The following result is a simple application of Proposition 24. It shows that the loss evaluated on clean instances concentrates around the expected loss.

Proposition 32 (Restatement of Proposition 9).

Consider phase $k$ of Algorithm 1. Suppose that Assumption 1 and 2 are satisfied, and assume $\eta\leq c_{5}\epsilon$ . Then with probability $1-\frac{\delta_{k}}{4}$ over the draw of $\bar{T}$ , for all $w\in W_{k}$ we have

\left\lvert L_{\tau_{k}}(w)-\ell_{\tau_{k}}(w;\tilde{T}_{\mathrm{C}})\right\rvert\leq\kappa.

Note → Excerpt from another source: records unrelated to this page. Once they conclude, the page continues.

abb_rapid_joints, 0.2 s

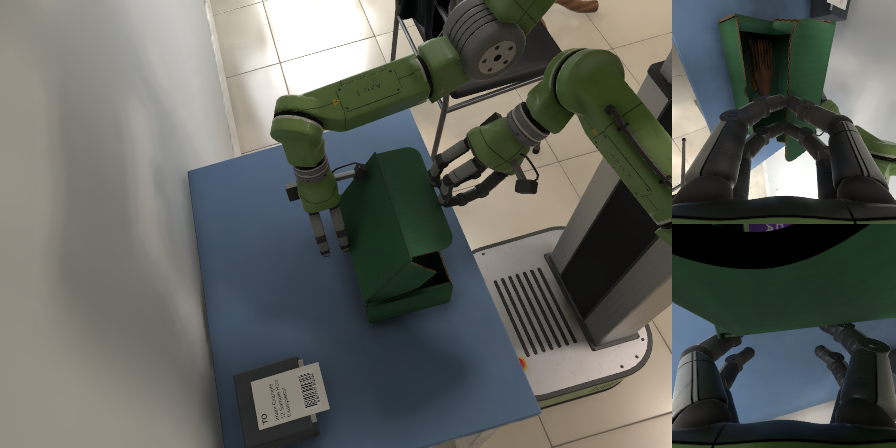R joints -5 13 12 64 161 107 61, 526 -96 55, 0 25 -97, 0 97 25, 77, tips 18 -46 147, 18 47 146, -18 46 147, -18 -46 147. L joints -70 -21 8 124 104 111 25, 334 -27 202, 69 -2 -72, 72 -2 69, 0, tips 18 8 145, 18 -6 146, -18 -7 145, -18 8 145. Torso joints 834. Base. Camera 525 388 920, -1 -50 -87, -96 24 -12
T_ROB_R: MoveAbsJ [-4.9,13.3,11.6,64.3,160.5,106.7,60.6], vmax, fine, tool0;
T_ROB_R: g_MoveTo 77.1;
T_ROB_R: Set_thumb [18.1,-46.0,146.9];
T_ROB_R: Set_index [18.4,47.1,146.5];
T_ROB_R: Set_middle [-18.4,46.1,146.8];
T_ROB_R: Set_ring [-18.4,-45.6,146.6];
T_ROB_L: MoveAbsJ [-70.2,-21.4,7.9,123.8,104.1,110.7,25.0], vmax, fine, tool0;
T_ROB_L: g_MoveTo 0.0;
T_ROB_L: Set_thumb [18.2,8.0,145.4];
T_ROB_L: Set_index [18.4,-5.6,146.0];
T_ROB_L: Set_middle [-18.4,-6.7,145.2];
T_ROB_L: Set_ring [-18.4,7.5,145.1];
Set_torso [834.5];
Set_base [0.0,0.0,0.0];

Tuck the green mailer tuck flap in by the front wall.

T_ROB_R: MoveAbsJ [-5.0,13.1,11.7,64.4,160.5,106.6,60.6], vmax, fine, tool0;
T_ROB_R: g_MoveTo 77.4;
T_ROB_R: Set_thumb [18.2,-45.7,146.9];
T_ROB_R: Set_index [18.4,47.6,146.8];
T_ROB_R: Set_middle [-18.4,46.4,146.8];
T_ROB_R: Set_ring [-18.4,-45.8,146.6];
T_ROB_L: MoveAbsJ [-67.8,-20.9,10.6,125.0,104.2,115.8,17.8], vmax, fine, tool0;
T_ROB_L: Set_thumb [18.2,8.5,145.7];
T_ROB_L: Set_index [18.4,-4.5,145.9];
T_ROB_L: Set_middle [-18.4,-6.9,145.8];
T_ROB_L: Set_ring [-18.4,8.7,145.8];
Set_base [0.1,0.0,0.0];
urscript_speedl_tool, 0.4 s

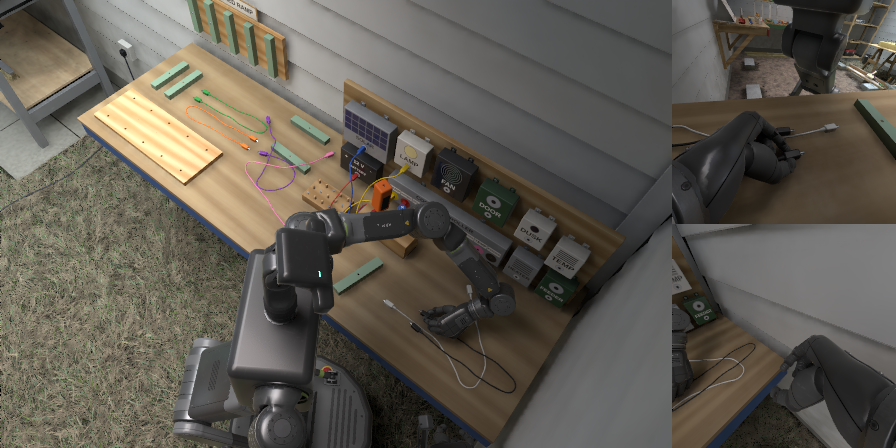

where $L_{\tau_{k}}(w)\mathrel{\mathop{\mathchar 58\relax}}=\operatorname{\mathbb{E}}_{x\sim D_{w_{k-1},b_{k}}}\mathinner{\left[\ell_{\tau_{k}}(w;x,\operatorname{sign}\mathinner{\left(w^{*}\cdot x\right)})\right]}$ .

Proof.

The choice of $n_{k}$ , i.e. the size of $\left\lvert\bar{T}\right\rvert$ , ensures that with probability $1-\frac{\delta_{k}}{8}$ , $\left\lvert T_{\mathrm{C}}\right\rvert$ is at least $\zeta\log\zeta$ where $\zeta=K\cdot s\log^{2}\frac{d}{b_{k}}\cdot\log\frac{d}{\delta_{k}}$ for some constant $K>0$ in view of Lemma 28. This observation in allusion to Proposition 24 and union bound, immediately gives the desired result. ∎

D.4 Analysis of random sampling

Proposition 33 (Restatement of Proposition 10).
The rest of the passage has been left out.